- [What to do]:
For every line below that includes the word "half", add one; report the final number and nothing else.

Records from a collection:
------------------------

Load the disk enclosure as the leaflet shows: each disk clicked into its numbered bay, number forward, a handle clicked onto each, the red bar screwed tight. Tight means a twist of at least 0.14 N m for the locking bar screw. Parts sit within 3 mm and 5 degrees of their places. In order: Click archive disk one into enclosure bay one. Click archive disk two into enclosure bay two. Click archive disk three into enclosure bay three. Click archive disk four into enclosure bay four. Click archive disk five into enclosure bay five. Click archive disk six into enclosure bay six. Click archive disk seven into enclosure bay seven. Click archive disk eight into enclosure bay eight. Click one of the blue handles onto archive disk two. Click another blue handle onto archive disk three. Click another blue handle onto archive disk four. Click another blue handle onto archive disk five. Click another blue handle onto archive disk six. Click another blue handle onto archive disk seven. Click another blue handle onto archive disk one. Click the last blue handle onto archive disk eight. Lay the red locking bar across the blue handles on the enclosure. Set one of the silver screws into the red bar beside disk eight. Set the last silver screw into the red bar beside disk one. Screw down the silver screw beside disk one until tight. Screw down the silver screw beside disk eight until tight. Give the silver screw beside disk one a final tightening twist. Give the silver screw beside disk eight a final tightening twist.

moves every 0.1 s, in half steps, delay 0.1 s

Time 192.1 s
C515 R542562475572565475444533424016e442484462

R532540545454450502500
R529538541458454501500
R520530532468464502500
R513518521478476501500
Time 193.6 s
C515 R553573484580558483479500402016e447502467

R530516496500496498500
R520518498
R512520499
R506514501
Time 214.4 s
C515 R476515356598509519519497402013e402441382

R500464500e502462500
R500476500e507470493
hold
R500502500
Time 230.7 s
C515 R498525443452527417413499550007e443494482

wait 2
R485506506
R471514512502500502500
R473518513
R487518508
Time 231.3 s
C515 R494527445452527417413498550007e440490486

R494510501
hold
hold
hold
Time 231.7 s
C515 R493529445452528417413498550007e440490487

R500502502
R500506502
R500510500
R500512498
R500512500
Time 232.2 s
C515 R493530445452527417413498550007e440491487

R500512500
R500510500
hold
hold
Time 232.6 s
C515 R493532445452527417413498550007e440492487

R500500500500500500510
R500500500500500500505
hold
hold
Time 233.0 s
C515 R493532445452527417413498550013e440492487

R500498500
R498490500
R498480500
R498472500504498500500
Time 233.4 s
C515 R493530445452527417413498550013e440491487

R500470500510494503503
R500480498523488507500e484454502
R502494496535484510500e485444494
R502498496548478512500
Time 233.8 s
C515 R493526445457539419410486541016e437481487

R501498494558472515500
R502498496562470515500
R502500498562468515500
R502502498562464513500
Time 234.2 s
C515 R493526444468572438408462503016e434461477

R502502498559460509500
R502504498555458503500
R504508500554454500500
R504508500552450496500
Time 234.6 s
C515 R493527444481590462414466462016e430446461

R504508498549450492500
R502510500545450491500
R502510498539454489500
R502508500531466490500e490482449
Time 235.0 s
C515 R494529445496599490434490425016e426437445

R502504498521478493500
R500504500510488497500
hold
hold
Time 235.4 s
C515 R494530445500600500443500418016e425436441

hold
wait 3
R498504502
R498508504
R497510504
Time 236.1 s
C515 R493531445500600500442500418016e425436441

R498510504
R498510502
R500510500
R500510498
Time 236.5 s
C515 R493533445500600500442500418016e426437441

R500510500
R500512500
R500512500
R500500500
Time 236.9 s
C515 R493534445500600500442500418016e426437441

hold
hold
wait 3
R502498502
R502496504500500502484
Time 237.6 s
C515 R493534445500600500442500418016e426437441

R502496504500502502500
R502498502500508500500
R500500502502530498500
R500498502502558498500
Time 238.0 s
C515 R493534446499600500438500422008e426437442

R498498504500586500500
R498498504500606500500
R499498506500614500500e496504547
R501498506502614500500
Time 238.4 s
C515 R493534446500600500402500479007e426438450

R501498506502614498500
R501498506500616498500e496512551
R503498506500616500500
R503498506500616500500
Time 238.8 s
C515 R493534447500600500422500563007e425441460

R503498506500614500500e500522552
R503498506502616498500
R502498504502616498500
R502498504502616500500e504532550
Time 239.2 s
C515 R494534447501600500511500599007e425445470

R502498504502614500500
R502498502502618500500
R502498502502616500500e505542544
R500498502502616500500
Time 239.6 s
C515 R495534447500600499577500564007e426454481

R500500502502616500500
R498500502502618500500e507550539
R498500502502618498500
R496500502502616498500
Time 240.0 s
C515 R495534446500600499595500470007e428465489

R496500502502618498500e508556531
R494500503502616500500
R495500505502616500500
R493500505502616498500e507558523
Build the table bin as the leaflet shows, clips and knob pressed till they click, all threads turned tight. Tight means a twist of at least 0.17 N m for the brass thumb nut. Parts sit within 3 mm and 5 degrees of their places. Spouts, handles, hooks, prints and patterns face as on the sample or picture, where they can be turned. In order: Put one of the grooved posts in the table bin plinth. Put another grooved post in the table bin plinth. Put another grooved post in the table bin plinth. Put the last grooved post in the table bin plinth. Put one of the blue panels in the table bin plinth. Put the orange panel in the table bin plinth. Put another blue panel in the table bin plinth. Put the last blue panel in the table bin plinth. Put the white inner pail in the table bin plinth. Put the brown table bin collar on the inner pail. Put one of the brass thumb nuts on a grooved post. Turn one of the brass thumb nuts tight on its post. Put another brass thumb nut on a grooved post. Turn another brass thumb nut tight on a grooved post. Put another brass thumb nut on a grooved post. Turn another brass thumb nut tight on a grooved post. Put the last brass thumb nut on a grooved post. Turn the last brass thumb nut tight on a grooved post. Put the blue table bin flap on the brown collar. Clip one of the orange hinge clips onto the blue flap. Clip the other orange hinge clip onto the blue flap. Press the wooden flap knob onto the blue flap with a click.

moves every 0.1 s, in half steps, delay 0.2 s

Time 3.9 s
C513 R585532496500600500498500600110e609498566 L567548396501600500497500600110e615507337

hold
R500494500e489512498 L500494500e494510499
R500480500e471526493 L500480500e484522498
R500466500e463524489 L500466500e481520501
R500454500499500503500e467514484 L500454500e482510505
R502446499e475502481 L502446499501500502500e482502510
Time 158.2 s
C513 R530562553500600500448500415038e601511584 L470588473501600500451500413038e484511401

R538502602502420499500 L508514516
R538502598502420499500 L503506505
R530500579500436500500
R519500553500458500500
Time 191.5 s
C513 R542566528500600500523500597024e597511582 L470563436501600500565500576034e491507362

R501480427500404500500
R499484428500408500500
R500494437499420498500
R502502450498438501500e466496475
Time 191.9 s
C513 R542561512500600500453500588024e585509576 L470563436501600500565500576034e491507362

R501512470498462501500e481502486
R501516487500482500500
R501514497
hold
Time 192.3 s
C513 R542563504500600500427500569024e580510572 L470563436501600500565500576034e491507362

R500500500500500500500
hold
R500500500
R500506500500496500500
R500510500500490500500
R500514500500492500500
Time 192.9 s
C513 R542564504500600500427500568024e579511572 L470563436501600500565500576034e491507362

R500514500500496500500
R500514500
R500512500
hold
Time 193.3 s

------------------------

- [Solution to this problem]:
2